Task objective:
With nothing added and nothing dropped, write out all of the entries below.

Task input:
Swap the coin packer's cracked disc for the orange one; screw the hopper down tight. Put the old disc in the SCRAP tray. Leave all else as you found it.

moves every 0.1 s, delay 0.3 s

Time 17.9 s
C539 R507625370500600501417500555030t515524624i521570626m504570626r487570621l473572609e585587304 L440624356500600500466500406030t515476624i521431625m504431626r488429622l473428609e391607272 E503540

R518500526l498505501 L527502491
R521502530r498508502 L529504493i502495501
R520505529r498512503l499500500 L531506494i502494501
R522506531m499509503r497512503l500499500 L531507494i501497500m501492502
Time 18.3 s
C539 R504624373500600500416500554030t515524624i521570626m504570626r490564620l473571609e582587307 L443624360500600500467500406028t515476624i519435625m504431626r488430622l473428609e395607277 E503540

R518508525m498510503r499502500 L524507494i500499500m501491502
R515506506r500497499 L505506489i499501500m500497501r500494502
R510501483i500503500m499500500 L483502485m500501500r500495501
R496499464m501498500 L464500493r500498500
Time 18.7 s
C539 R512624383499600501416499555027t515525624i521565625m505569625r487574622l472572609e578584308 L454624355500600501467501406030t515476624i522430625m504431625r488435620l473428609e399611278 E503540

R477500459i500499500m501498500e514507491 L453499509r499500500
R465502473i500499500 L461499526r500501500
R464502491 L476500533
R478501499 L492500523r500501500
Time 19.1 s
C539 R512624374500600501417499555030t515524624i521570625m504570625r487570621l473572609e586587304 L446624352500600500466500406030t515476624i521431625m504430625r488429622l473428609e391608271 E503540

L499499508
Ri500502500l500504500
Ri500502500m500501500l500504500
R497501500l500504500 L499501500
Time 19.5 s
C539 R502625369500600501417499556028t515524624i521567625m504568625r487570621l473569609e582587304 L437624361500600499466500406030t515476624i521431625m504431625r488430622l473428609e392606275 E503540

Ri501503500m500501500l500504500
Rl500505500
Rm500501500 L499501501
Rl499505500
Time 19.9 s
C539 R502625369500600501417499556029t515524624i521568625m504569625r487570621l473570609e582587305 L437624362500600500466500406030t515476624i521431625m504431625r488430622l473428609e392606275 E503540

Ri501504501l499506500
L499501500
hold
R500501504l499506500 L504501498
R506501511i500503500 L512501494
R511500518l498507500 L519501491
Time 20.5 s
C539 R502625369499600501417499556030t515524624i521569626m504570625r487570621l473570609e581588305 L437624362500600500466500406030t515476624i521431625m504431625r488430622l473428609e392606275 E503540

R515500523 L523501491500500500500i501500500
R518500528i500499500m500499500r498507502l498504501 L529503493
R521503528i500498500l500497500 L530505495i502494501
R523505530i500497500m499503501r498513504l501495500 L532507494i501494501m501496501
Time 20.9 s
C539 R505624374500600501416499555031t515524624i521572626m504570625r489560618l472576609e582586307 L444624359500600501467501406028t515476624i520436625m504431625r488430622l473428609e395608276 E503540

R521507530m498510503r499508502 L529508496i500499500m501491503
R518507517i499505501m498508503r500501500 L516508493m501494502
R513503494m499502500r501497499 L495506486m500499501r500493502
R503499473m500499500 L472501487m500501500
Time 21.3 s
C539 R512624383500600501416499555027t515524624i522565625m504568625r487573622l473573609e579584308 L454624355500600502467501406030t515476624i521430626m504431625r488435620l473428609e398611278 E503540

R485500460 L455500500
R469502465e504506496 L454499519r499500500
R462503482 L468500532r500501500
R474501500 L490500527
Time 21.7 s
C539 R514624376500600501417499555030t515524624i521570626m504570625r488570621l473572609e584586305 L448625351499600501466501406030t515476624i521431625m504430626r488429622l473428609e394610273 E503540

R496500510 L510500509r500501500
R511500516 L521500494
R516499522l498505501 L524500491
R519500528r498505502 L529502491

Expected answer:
Swap the coin packer's cracked disc for the orange one; screw the hopper down tight. Put the old disc in the SCRAP tray. Leave all else as you found it.

moves every 0.1 s, delay 0.3 s

Time 17.9 s
C539 R507625370500600501417500555030t515524624i521570626m504570626r487570621l473572609e585587304 L440624356500600500466500406030t515476624i521431625m504431626r488429622l473428609e391607272 E503540

R518500526l498505501 L527502491
R521502530r498508502 L529504493i502495501
R520505529r498512503l499500500 L531506494i502494501
R522506531m499509503r497512503l500499500 L531507494i501497500m501492502
Time 18.3 s
C539 R504624373500600500416500554030t515524624i521570626m504570626r490564620l473571609e582587307 L443624360500600500467500406028t515476624i519435625m504431626r488430622l473428609e395607277 E503540

R518508525m498510503r499502500 L524507494i500499500m501491502
R515506506r500497499 L505506489i499501500m500497501r500494502
R510501483i500503500m499500500 L483502485m500501500r500495501
R496499464m501498500 L464500493r500498500
Time 18.7 s
C539 R512624383499600501416499555027t515525624i521565625m505569625r487574622l472572609e578584308 L454624355500600501467501406030t515476624i522430625m504431625r488435620l473428609e399611278 E503540

R477500459i500499500m501498500e514507491 L453499509r499500500
R465502473i500499500 L461499526r500501500
R464502491 L476500533
R478501499 L492500523r500501500
Time 19.1 s
C539 R512624374500600501417499555030t515524624i521570625m504570625r487570621l473572609e586587304 L446624352500600500466500406030t515476624i521431625m504430625r488429622l473428609e391608271 E503540

L499499508
Ri500502500l500504500
Ri500502500m500501500l500504500
R497501500l500504500 L499501500
Time 19.5 s
C539 R502625369500600501417499556028t515524624i521567625m504568625r487570621l473569609e582587304 L437624361500600499466500406030t515476624i521431625m504431625r488430622l473428609e392606275 E503540

Ri501503500m500501500l500504500
Rl500505500
Rm500501500 L499501501
Rl499505500
Time 19.9 s
C539 R502625369500600501417499556029t515524624i521568625m504569625r487570621l473570609e582587305 L437624362500600500466500406030t515476624i521431625m504431625r488430622l473428609e392606275 E503540

Ri501504501l499506500
L499501500
hold
R500501504l499506500 L504501498
R506501511i500503500 L512501494
R511500518l498507500 L519501491
Time 20.5 s
C539 R502625369499600501417499556030t515524624i521569626m504570625r487570621l473570609e581588305 L437624362500600500466500406030t515476624i521431625m504431625r488430622l473428609e392606275 E503540

R515500523 L523501491500500500500i501500500
R518500528i500499500m500499500r498507502l498504501 L529503493
R521503528i500498500l500497500 L530505495i502494501
R523505530i500497500m499503501r498513504l501495500 L532507494i501494501m501496501
Time 20.9 s
C539 R505624374500600501416499555031t515524624i521572626m504570625r489560618l472576609e582586307 L444624359500600501467501406028t515476624i520436625m504431625r488430622l473428609e395608276 E503540

R521507530m498510503r499508502 L529508496i500499500m501491503
R518507517i499505501m498508503r500501500 L516508493m501494502
R513503494m499502500r501497499 L495506486m500499501r500493502
R503499473m500499500 L472501487m500501500
Time 21.3 s
C539 R512624383500600501416499555027t515524624i522565625m504568625r487573622l473573609e579584308 L454624355500600502467501406030t515476624i521430626m504431625r488435620l473428609e398611278 E503540

R485500460 L455500500
R469502465e504506496 L454499519r499500500
R462503482 L468500532r500501500
R474501500 L490500527
Time 21.7 s
C539 R514624376500600501417499555030t515524624i521570626m504570625r488570621l473572609e584586305 L448625351499600501466501406030t515476624i521431625m504430626r488429622l473428609e394610273 E503540

R496500510 L510500509r500501500
R511500516 L521500494
R516499522l498505501 L524500491
R519500528r498505502 L529502491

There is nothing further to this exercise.